Ignorant people fail to understand the difference between facts, opinions, and theories. A fact is an indisputable and verifiable truth: The grass in my yard is green. An opinion is a point of view: Bermuda is the best grass for lawns. A theory is an explanation determined through the scientific method: grass is green because of chlorophyll.

Some people argue that facts can be found to prove anything. Not really. It’s certainly possible to select facts that support a particular point of view while ignoring those that don’t. Politicians do it every day.

Theories are not facts. Rather, they reflect what we know at the present time. Once upon a time, people believed (theorized) that the earth was flat. For a while people thought the sun, stars, and planets revolved around the earth. Now we know through scientific discovery that neither of those theories are correct. Or at least, most of us do.
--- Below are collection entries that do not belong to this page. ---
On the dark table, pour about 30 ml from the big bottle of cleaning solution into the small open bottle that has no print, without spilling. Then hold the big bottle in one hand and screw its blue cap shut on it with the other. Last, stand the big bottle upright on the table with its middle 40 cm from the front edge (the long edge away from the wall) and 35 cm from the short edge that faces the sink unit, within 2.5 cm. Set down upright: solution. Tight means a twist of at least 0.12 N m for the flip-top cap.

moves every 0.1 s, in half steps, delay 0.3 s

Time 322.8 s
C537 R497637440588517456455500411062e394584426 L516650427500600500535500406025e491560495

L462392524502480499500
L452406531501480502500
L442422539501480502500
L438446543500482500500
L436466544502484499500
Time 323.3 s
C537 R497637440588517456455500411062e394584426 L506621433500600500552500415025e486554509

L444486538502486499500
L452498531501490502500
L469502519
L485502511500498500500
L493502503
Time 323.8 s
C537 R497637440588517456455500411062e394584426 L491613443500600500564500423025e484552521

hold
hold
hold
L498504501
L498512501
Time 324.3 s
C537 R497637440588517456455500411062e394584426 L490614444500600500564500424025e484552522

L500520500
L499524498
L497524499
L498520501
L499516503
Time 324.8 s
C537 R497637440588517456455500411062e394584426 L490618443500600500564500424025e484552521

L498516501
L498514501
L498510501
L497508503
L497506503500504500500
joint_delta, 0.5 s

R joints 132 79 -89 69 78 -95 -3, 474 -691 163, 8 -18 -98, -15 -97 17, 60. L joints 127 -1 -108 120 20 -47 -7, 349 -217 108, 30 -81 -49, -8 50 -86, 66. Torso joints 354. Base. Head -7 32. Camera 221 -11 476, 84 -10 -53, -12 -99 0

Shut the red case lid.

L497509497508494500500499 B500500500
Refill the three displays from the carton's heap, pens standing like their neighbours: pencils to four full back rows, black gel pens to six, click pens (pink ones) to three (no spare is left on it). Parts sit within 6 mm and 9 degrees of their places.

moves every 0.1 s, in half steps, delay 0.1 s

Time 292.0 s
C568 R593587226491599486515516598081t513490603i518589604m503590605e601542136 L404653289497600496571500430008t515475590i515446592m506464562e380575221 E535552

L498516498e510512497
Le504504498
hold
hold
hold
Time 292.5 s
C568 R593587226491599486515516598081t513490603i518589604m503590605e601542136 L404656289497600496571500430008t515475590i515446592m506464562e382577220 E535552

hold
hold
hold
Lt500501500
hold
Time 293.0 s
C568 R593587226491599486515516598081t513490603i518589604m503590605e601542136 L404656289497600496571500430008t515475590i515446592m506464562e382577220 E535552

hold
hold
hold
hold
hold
People get confused about causation (A causes B) and a correlation (A and B are closely associated with each other). Proving that A causes B is extremely difficult because it’s generally impossible to eliminate (rule out) other influences. For example, we could say that drinking water causes cancer because everyone who has ever had cancer drank water. But it wouldn’t be true, because everyone who drinks water doesn’t get cancer.

Today I read that the more Walmarts there are in a community, the more hate groups you’ll find in that community. This was presented as A (the number of Walmarts) causes B (more hate groups), with a note that it’s probably also true of other big box stores. Balderdash. Communities that have more Walmarts and big box stores also have more churches, schools, people, etc. There may well be a correlation, but saying one causes the other is just wrong.

Ignorance isn’t bliss. It’s destructive. Allowing opinions, made up facts, and bad science to trump real knowledge is destroying our country. Staying ignorant is easy. It takes time to research the issues, to separate fact from fiction, and to understand the science.

Read. Get your news from a variety of sources, and think about whether the source has a vested interest in a particular point of view. Try to understand opposing points of view before you reject them.  And whatever you do, don’t let other people tell you what to think. It’s important. Really. Our future depends on it.